Más polémicos resultan los privilegios de algunos expresidentes autonómicos. La mayoría se ha garantizado, vía leyes de sus Parlamentos, jubilaciones de lujo. Y en algún caso en autonomías que no tienen más población que algún populoso barrio de Madrid. Al cesar en el cargo, pasan a ganar más que cuando estaban en activo. Yo siempre me opuse en Cantabria a cualquier privilegio para los expresidentes más allá del inmenso honor de haber ostentado el cargo. Y cuando cesé, me fui al Parlamento, donde presido mi grupo parlamentario y recibo, como diputado, dos mil doscientos euros al mes. Nada más y nada menos. Incluso, a los veinte días de mi cese, la Consejería de Economía me requirió con urgencia la devolución de cuatrocientos veinte euros que me habían abonado de más en la última nómina, por un error de cálculo en los días trabajados en el mes de junio. Naturalmente, en las cuarenta y ocho horas siguientes hice el abono de esa cantidad.
Pero en este descrédito de la clase política, no toda la culpa es de los políticos. También los ciudadanos tienen su cuota de responsabilidad. Causa perplejidad contemplar imágenes en televisión de presidentes, alcaldes o concejales imputados por delitos de corrupción saliendo de los juzgados vitoreados por el respetable. ¡Qué perversión de la ética! Yo he escuchado a algunos una frase aterradora: «¡Roba pero hace cosas!». Así no vamos a ningún sitio.
En mi opinión, lo primero que hay que exigirle a un político es la honradez. Y luego, que no sea tonto. En otro apartado de este libro he dicho que, tras el fracaso de los economistas, sería bueno que irrumpieran en escena psicólogos y sociólogos, además de un buen número de gobernantes sin ataduras. El objetivo debe ser un mundo más habitable, donde el éxito sea algo más que acaparar riqueza y poder. Es legítimo, y casi obligado, luchar por una vida digna. Pero en este mundo estamos cuatro días. Tenemos que sensibilizarnos con el planeta, porque nos lo estamos cargando, y no es tolerable que una parte de la humanidad despilfarre mientras otra se muere de hambre. La felicidad relativa no es tan cara. Debemos desterrar la envidia y no tener como referencia a los que tienen mucho, sino aquellos que tienen menos que nosotros.
A veces pienso en esas personas que aparecen en el ranking de los mil más ricos del mundo. ¿Qué pensarán cuando un médico les dice que les quedan unos meses o unos días de vida? Seguro que si aún conservan un mínimo de lucidez, la amargura les tiene que invadir y no digamos el cabreo por dejar este mundo.
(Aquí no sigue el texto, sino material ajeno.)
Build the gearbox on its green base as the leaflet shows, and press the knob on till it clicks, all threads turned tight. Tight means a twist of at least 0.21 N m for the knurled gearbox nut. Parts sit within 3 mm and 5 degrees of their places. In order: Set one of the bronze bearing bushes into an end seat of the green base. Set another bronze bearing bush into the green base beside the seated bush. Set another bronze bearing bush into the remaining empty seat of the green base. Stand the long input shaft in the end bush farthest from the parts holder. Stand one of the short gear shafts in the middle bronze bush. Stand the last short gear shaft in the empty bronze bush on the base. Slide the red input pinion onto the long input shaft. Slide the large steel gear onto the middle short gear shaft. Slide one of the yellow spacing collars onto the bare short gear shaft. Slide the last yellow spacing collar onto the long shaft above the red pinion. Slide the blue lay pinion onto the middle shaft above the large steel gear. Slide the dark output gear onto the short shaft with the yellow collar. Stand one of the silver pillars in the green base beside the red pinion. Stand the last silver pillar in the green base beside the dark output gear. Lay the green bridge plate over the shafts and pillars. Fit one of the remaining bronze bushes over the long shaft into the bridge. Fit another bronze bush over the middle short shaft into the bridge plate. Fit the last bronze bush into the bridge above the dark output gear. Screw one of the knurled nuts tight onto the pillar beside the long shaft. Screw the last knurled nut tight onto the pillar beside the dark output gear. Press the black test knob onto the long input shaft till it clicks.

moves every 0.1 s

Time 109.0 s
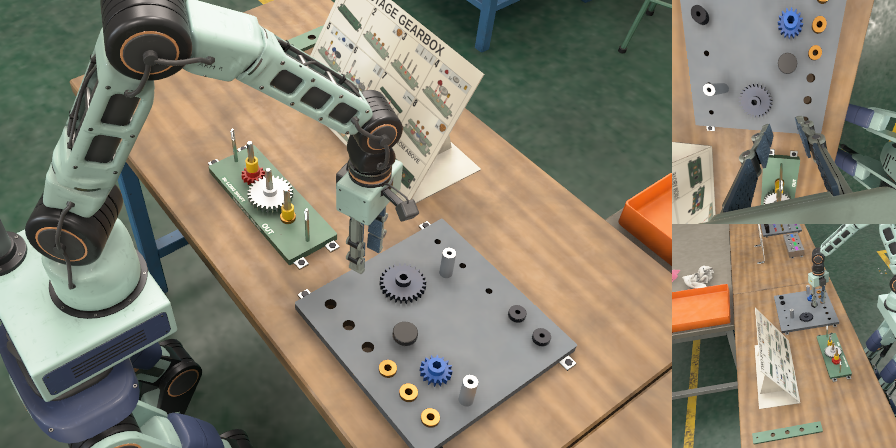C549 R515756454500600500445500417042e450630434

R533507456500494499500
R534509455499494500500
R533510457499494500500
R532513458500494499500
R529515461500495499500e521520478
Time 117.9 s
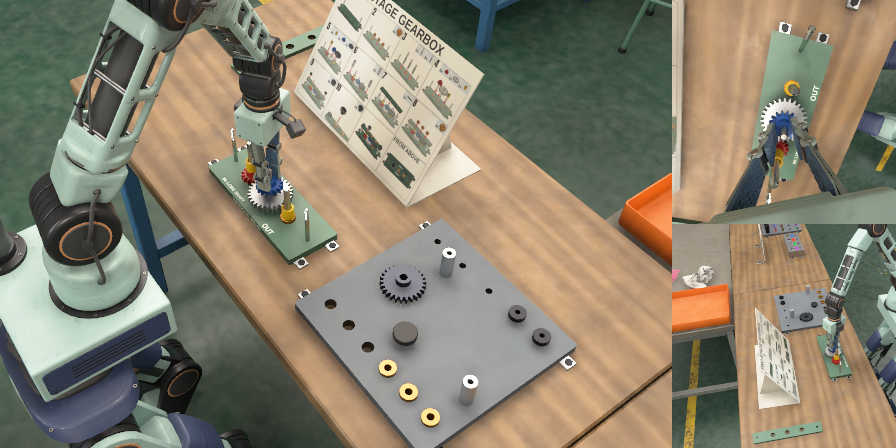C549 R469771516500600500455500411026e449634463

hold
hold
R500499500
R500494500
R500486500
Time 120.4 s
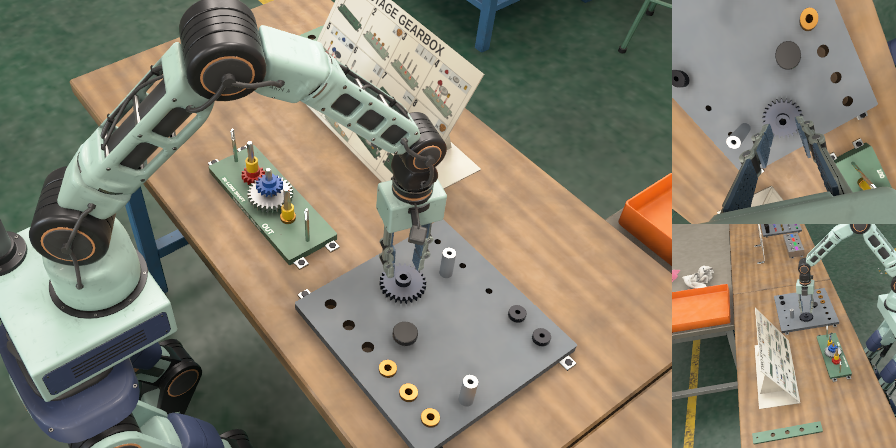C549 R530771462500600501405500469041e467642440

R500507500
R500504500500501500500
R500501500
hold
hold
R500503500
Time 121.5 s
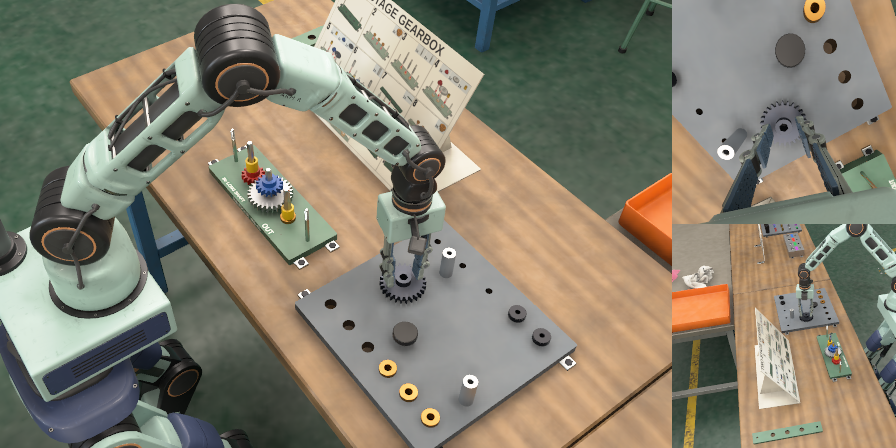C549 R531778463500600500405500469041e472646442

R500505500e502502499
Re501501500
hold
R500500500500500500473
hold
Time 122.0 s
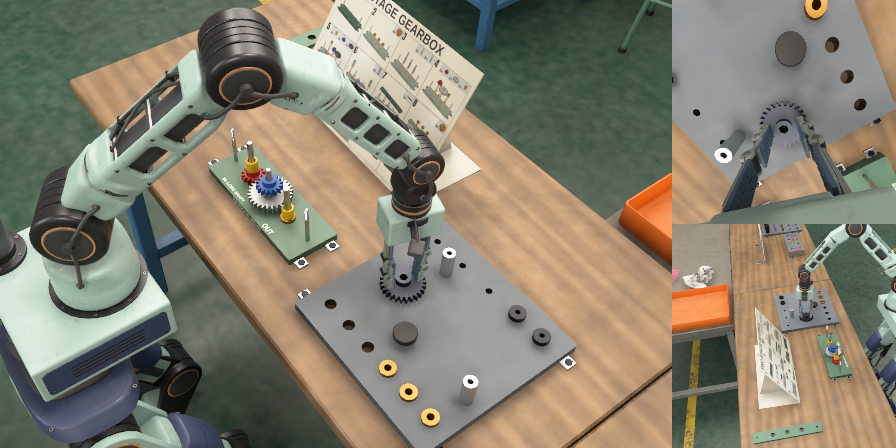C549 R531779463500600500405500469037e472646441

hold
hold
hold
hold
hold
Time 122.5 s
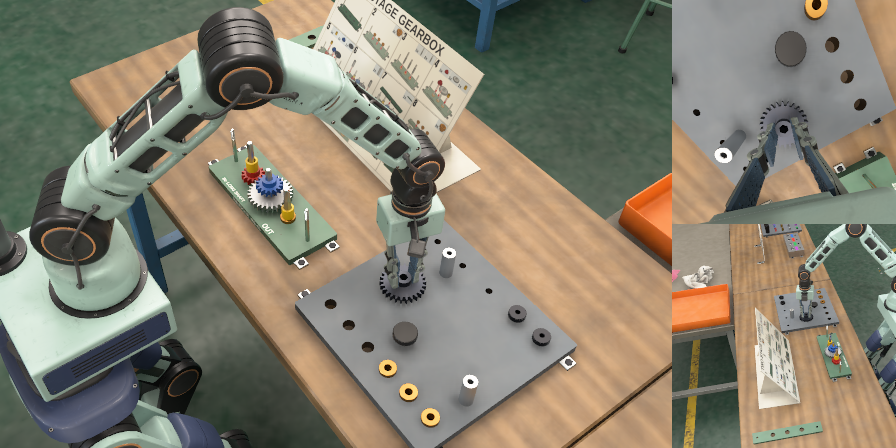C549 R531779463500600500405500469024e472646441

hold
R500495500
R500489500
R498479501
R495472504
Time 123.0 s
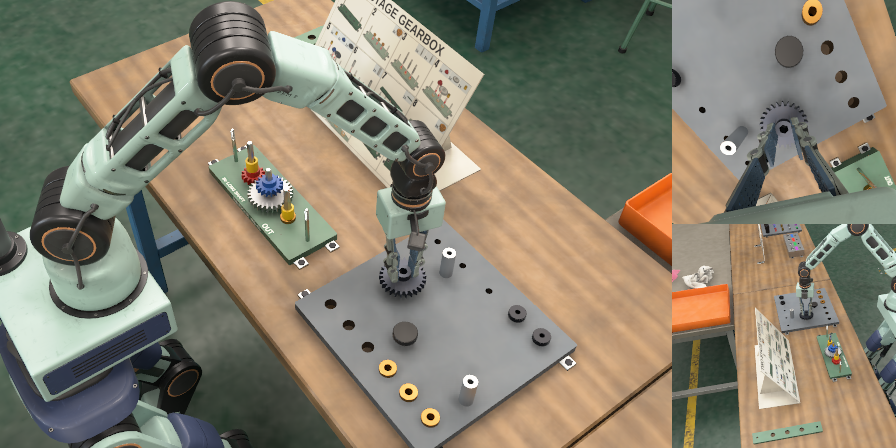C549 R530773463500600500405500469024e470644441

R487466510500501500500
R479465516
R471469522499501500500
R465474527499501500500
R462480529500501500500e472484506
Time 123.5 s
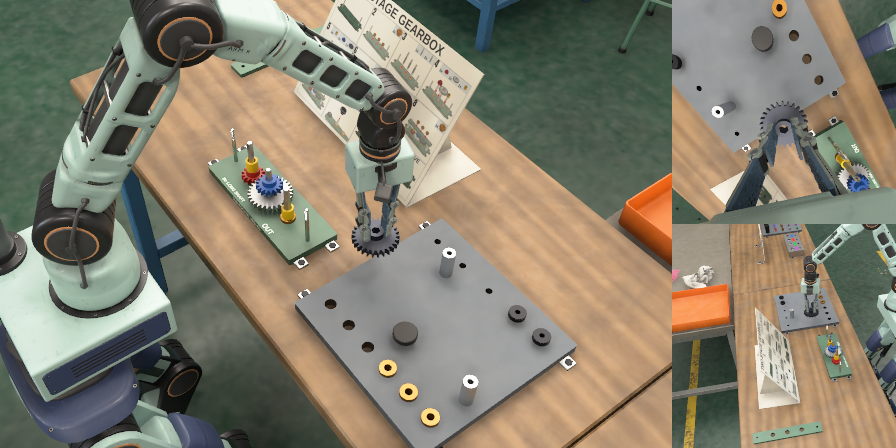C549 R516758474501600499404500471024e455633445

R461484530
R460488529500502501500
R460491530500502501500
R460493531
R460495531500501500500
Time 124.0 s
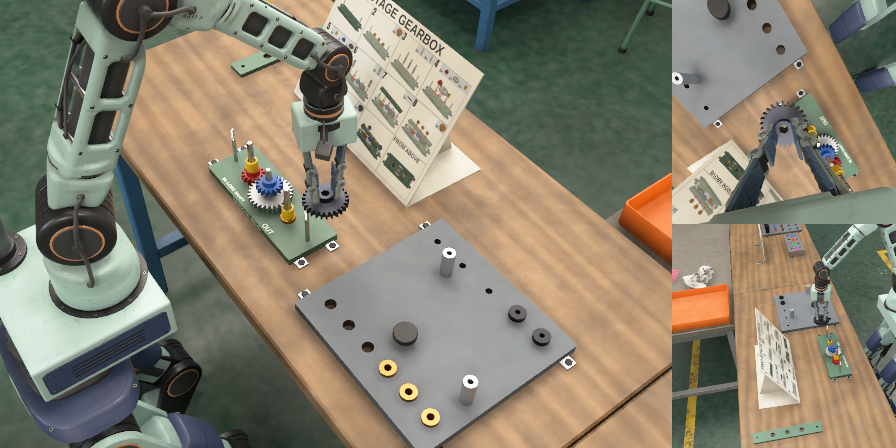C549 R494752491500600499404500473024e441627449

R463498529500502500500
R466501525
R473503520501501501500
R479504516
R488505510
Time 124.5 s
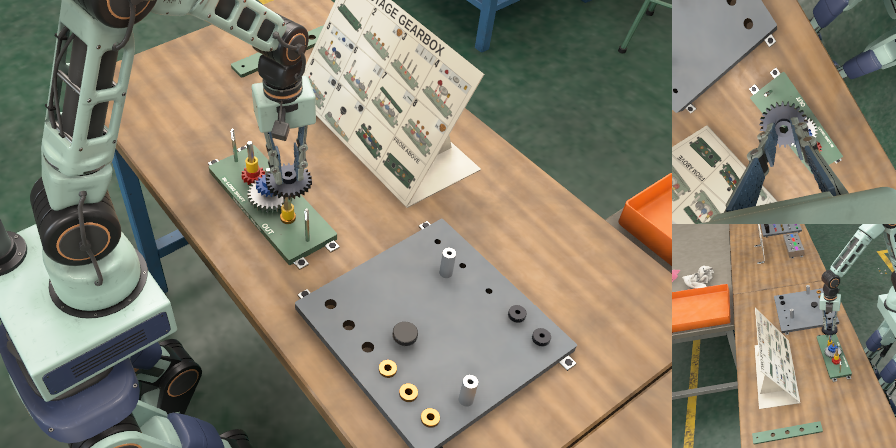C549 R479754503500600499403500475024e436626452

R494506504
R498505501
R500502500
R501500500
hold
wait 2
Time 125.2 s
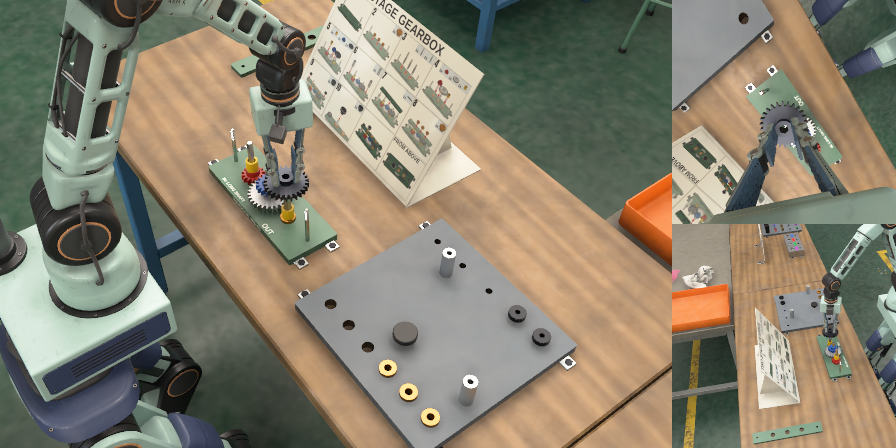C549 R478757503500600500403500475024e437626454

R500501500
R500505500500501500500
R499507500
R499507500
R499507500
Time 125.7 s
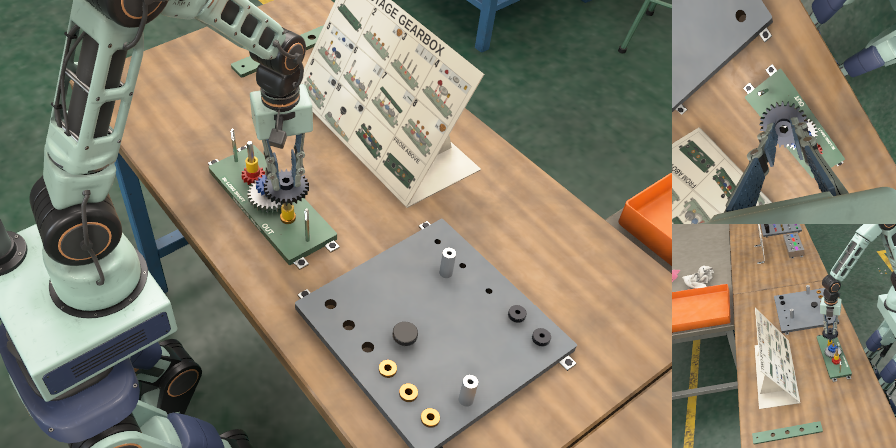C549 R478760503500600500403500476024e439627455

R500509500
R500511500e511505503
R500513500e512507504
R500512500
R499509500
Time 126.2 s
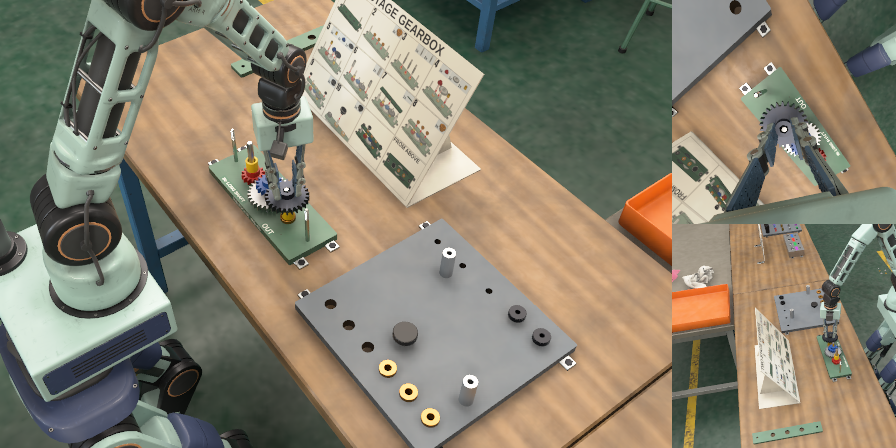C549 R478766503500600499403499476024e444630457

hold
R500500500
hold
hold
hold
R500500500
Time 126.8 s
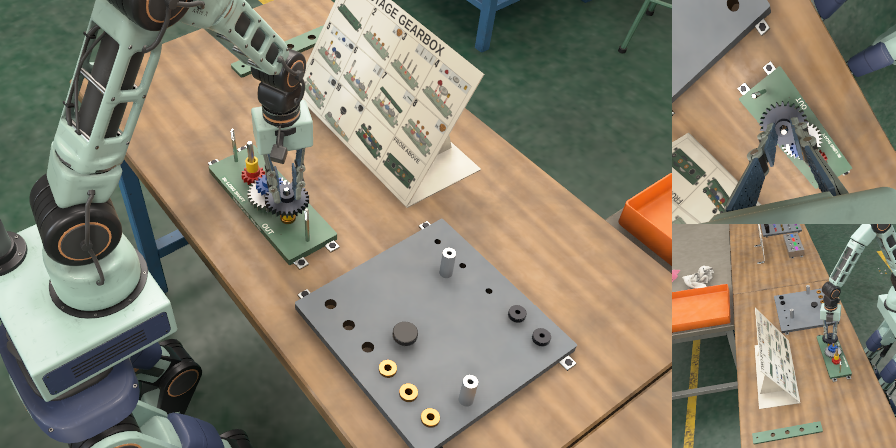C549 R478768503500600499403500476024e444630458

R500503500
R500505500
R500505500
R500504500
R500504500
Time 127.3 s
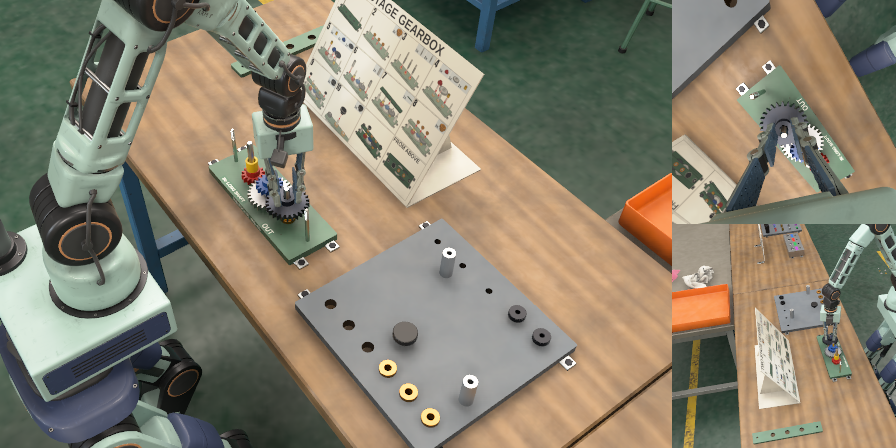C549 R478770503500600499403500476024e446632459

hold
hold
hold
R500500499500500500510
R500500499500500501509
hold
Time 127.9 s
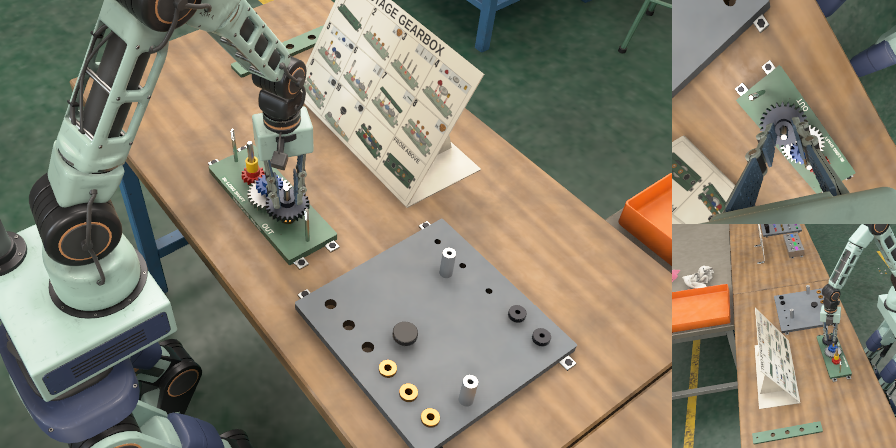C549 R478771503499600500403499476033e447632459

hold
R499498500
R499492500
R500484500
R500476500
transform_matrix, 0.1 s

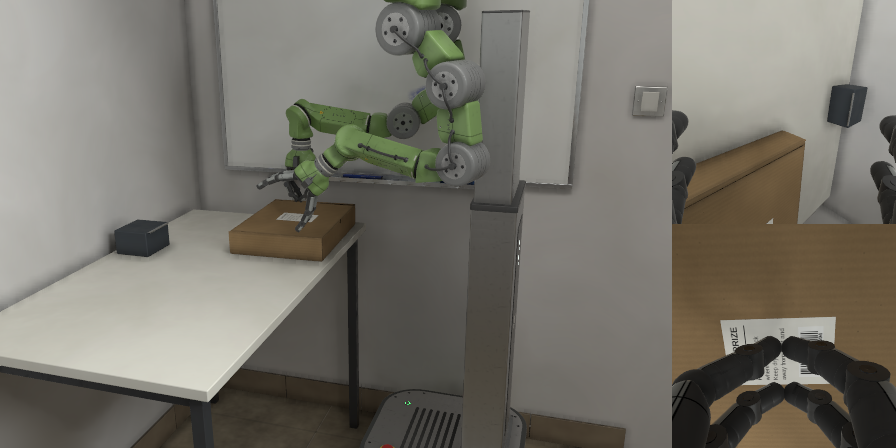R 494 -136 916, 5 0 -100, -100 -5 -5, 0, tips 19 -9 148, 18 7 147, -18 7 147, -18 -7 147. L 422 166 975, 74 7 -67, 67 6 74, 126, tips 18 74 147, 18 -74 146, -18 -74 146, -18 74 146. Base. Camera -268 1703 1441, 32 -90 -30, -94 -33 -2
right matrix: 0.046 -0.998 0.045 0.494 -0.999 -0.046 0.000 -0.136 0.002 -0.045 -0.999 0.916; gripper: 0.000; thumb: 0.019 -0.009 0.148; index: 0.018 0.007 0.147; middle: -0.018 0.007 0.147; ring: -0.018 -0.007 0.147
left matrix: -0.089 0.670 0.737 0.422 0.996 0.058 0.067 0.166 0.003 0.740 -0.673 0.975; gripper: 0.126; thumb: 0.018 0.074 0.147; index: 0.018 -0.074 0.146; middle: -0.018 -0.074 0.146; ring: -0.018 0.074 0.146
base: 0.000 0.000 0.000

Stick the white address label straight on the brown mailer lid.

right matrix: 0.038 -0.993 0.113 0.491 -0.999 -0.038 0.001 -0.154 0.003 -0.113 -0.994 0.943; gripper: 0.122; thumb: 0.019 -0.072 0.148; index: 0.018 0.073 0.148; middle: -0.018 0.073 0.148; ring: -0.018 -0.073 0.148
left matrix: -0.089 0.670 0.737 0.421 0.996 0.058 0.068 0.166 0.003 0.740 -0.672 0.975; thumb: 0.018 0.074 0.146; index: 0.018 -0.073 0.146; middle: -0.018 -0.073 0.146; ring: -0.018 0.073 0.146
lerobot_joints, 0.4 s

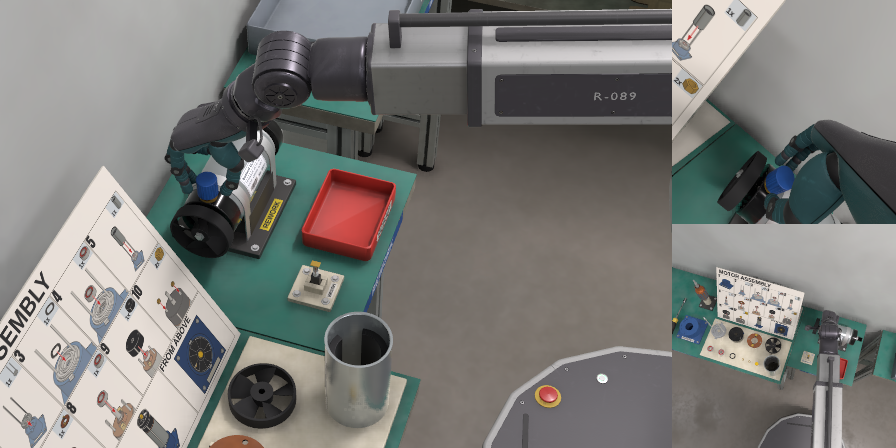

En la consideración pública de la clase política tiene también mucho que ver la Ley Electoral española, una ley que crea perplejidad. La definición de la democracia como el sistema en el que un hombre equivale a un voto es más teoría que realidad. ¿Cómo puede explicarse que un partido político con un millón de votos pueda no sacar ni un solo diputado en las Cortes mientras otro con sesenta mil votos en Ceuta y Melilla obtiene dos? ¿Por qué a quien opta a la Presidencia de España no le puedan votar todos los españoles, como ocurre en Estados Unidos, Francia o Alemania?